In an endeavor to build the program of the visit in accordance with the topics studied by the participants, the topic of this seminar was “Innovative Methods for an Integrative Approach in Teacher Training – with an Emphasis on Early Childhood and Primary Education.”
Dr. Michal Golan, the head of The MOFET Institute, launched the proceedings with a brief presentation of The MOFET Institute as a center for teacher educators’ professional development. Her lecture was accompanied by a short promotional movie.
Dr. Golan then went on to make a contribution from her own field of specialization – early childhood – and delivered a lecture on the topic of aspects that should be emphasized in early childhood education. She stressed the need to select an approach that is appropriate for the existing needs, at the same time relating to the principles that are necessary when determining any kind of policy. In her opinion, the child should be nurtured as a member of human society, and to this end, must be given tools that will help him fit into that society. Dr. Golan described the difficulties encountered by early childhood educators as well as the insights and approaches they should adopt in order to give every child his place as an individual and as a self-standing personality while endeavoring to pave his way toward fitting into society.
The participants’ reactions and questions attested to their great interest in what they had heard as well as to their desire to learn from the experience of the educators in Israel.
Dr. Sara Ziv, the founder of The MOFET Institute and currently the head of its International Channel, commenced her lecture with an explanation of the terms “teacher educators”, “profession”, “professional development”, and “center”. She went on to explain teacher educators’ need for professional development, and stressed that in the educational world, this need is practically ignored. However, The MOFET Institute has assumed this role and has developed the research-based and professional knowledge, the tools, and the infrastructures necessary for teacher educators’ professional development.

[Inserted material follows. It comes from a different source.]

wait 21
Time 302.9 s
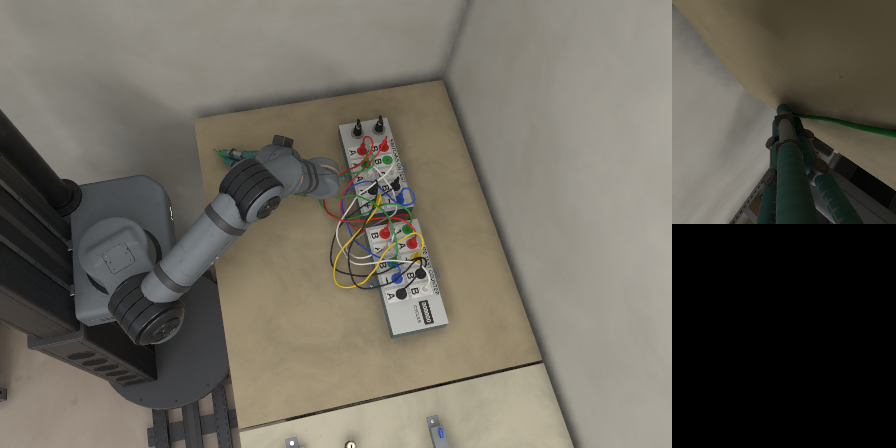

Dr. Ziv gave a historical overview of the 30 years of The MOFET Institute’s development, describing the difficulties facing the developers and listing their achievements. She stressed the unique nature of the development process of the Institute and the formation of a community of teacher educators that studies, creates, and investigates.
At this point, Dr. Ziv introduced the guests to the International Channel, which was founded five years ago, along with its goals and the work environments it has developed, namely, the various components of the online environment (content portals, online academy, webinars, and so on), and of the face-to face environment (short and long-term seminars, study tours, and so on). The participants were keenly interested in the entire model and in its component parts, and raised conceptual and practical questions.
In the concluding part of the encounter, Dr. Rivka Reichenberg, a senior faculty member of The MOFET Institute, described the structure of the Institute’s school for teacher educators with its various specializations, and devoted her lecture to the specialization in Instruction and Mentoring. While describing the specialization, Dr. Reichenberg foregrounded the central role of the tutors, who participate in all the lectures along with the tutees, and then accompany them individually and in small groups as the tutees relate to the material in greater depth and prepare their projects. The tutors are expert peers, and the collaboration enables a community to be formed in which each individual can assume the role of either tutor or tutee, in accordance with the topic. Dr. Reichenberg also presented research findings characterizing the work of the tutors as perceived by the tutees for the purpose of improving the tutors’ work.
At the end of her lecture, Dr. Reichenberg had the guests participate in a game that exemplified the work method in the Instruction workshops. This activity sparked a great deal of interest among the participants, who expressed their satisfaction with the entire visit by saying and singing “thank you” in several languages.